First, we have to bypass these restrictions to run any further commands. It was quite simple because I was using SSH, which allows me to disable the default bash profile by using the –no profile switch while logging into the SSH. In the following screenshot, we can see that by using the same, I was able to bypass the rbash shell.
Command used: ssh email@example.com -p6464 -t “bash –noprofile”
Here, we were able to bypass the rbash shell restrictions on the guest shell access. But this is still a guest user and our goal is to take the root access to complete this challenge. In the next step, we will explore the system as the guest user further so that we can take advantage of a vulnerability to get the root access.
After getting the target machine guest account access, I ran the uname –a command to check the configuration and kernel versions on the system. After getting this information, I checked online for any possible exploits but none of them seem to be working in our scenario.
After that, I read the cat /etc/issue file to check the server banner information. It was some form of a message by the author of the target machine.
- uname -a
- cat /etc/issue
As we can see in the above screenshot, the “etc/issue” file included a message addressed to “trinity”; this could be a possible username on the target machine. I noted this information down to be used in later steps.
After this, I further explored the target system as the guest user. I checked the desktop folder of the guest user but could not find any information. I also checked the cron job but had no luck.
After spending some more time, I found that there are a few commands which a guest user can run as user “trinity”:
Command used: sudo -l
In the above screenshot, I used the sudo –l command to see what commands can be run by the guest user as a sudo user. As we can see in the command output, the copy (cp) command is available to be run by a guest as the “trinity” user.
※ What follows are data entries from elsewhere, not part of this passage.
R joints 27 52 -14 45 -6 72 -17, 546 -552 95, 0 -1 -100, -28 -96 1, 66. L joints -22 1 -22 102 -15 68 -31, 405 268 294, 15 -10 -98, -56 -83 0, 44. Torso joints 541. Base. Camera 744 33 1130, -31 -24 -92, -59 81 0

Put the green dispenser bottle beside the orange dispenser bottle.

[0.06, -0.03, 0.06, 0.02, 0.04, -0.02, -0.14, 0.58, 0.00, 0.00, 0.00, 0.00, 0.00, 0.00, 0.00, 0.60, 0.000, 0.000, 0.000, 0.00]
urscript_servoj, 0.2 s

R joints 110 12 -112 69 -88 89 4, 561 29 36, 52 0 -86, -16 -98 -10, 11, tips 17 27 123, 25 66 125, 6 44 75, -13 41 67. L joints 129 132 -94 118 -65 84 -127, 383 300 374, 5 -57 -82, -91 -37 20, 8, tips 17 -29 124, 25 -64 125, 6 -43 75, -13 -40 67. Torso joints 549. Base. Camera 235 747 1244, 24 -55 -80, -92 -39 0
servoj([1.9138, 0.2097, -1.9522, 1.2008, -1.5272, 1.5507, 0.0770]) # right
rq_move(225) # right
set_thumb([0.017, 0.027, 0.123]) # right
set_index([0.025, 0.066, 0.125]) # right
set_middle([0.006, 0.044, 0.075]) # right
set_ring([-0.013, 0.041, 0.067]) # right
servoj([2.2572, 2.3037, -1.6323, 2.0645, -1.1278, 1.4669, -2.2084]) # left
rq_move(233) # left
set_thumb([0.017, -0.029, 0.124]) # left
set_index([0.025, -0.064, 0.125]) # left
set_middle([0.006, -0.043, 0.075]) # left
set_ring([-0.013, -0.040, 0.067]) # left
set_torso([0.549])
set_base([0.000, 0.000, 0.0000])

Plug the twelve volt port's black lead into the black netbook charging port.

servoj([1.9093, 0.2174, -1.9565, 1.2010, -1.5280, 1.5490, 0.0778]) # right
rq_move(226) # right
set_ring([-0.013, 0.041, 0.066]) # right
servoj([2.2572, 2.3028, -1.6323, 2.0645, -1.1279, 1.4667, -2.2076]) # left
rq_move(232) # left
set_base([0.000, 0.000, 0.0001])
I thought of many ways I could utilize this command to get access to the trinity user shell. I decided to create a set of SSH authentication keys and then copy the public key in the authorized keys of the “trinity” user on the system. In this way, I could get the shell access of the “trinity” user. It can be seen in the following screenshot:
- sudo -u trinity /bin/cp infosec.pub /home/trinity/.ssh/authorized_keys
- ssh -i infosec firstname.lastname@example.org -p6464
In the above screenshot, we have successfully logged in through SSH as “trinity.” Let’s understand the steps that are marked in the above screenshot:
- This command was used to generate the SSH key pair on the target machine
- The generated SSH key pair files were named “infosec” on the target machine
- We used the ls command to see that the SSH keys are created in the root folder
- We used the bin/cp command to copy the public key “infosec.pub” into the authorized keys of the “trinity” user
- This command was used to log in through SSH as user “trinity”
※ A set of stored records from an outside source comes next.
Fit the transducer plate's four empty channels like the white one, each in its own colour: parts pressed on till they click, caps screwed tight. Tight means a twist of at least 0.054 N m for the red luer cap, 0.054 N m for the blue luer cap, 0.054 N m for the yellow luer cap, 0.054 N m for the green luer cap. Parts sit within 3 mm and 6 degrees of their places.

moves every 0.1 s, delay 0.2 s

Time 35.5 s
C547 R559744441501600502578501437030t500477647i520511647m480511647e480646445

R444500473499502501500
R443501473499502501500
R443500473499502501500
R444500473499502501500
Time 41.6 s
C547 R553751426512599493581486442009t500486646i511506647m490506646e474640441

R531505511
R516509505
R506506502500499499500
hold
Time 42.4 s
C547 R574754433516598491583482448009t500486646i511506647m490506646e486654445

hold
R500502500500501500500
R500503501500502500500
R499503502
Now that we are successfully logged in as “trinity,” I checked the commands available to be run by this user on the target machine. I used the sudo –l command for this purpose and found that there is a script available to be run as root user. This can be seen in the following screenshot.
- sudo -l
- echo “/bin/sh” > oracle
- chmod +x oracle
- sudo ./oracle
As we can see above, we were able to get the root access on the target machine by making changes in the “oracle” file. First, I added the bin/sh shell script into the “oracle” file, which will execute as soon as I execute the file. Then I gave executable permission to the “oracle” file by using the chmod utility.
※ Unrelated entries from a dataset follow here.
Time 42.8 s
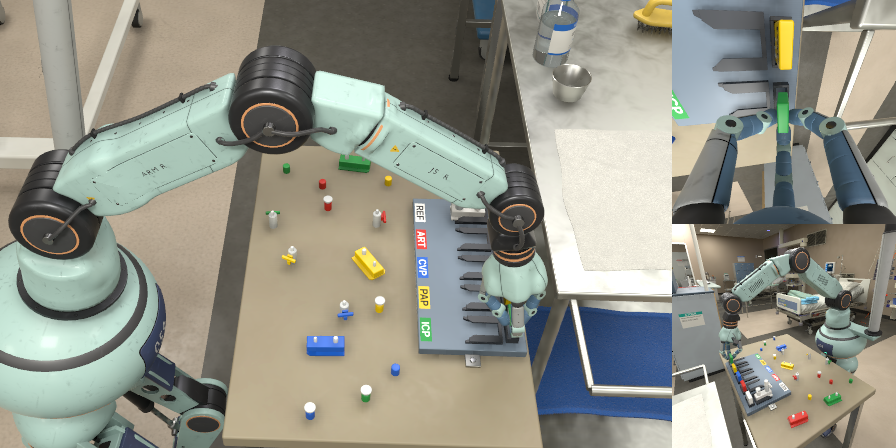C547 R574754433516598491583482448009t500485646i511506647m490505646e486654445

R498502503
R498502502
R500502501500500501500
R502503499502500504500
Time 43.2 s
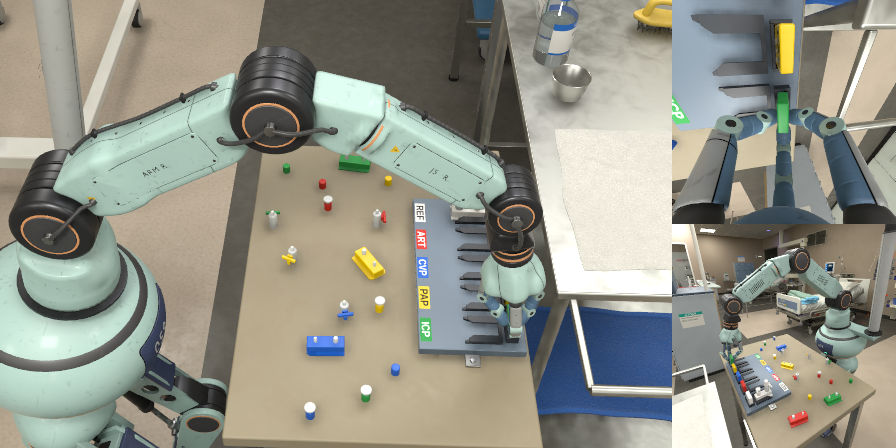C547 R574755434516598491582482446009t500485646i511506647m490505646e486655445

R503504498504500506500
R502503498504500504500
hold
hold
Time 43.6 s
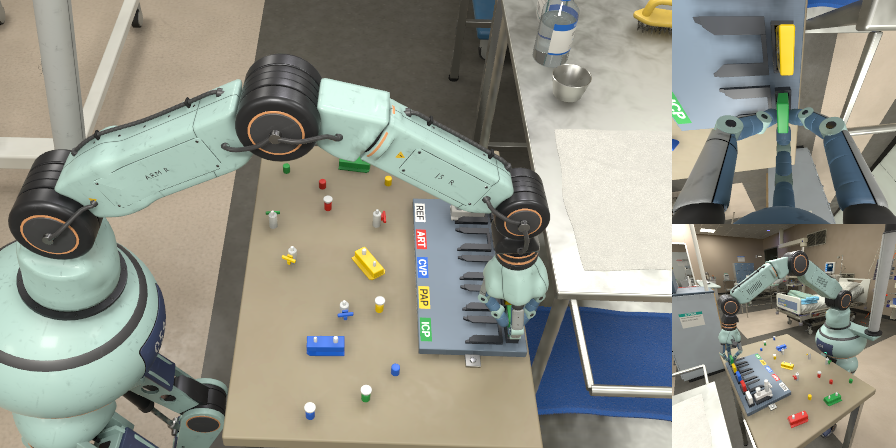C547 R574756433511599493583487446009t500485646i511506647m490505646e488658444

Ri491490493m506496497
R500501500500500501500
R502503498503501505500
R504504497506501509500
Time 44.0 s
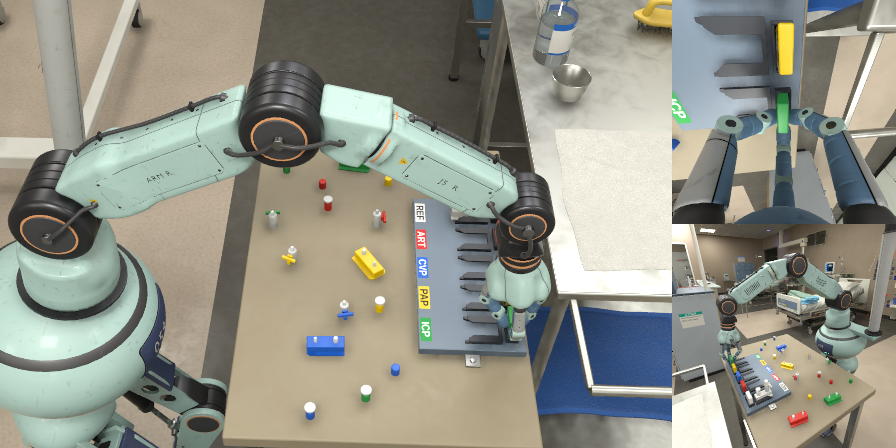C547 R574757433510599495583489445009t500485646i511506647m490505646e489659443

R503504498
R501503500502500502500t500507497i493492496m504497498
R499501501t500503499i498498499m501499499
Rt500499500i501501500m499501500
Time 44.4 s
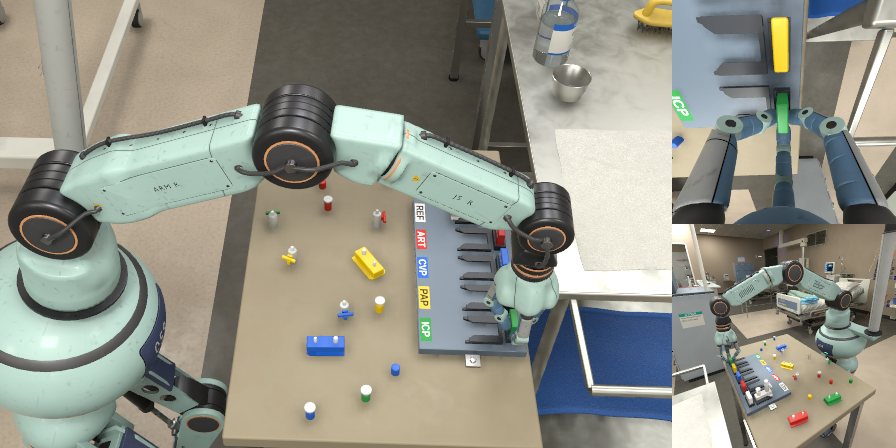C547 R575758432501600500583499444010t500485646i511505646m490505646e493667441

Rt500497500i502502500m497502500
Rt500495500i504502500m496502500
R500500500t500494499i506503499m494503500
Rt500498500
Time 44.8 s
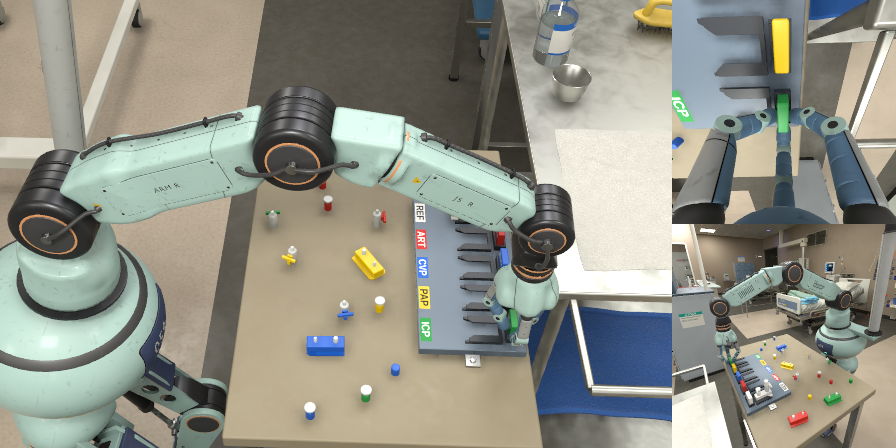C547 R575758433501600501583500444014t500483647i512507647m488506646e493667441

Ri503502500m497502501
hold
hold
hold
After that, I used the ls –l command to check the file permission on the system and executed the script on the target machine. Now, all I had to do to get the root access of the target machine was to run the script by using the sudo ./oracle command.
Now that I have the root access of the target machine, we’ve almost reached the end of the CTF. The last step is to read the flag file from the root directory. This can be seen in the following screenshot:
Command used: cat /root/flag.txt
When we opened the flag file, we were presented by a nice graphical message on the screen: “Matrix is compromised”.
This completes the CTF. Hope you enjoyed solving it with me!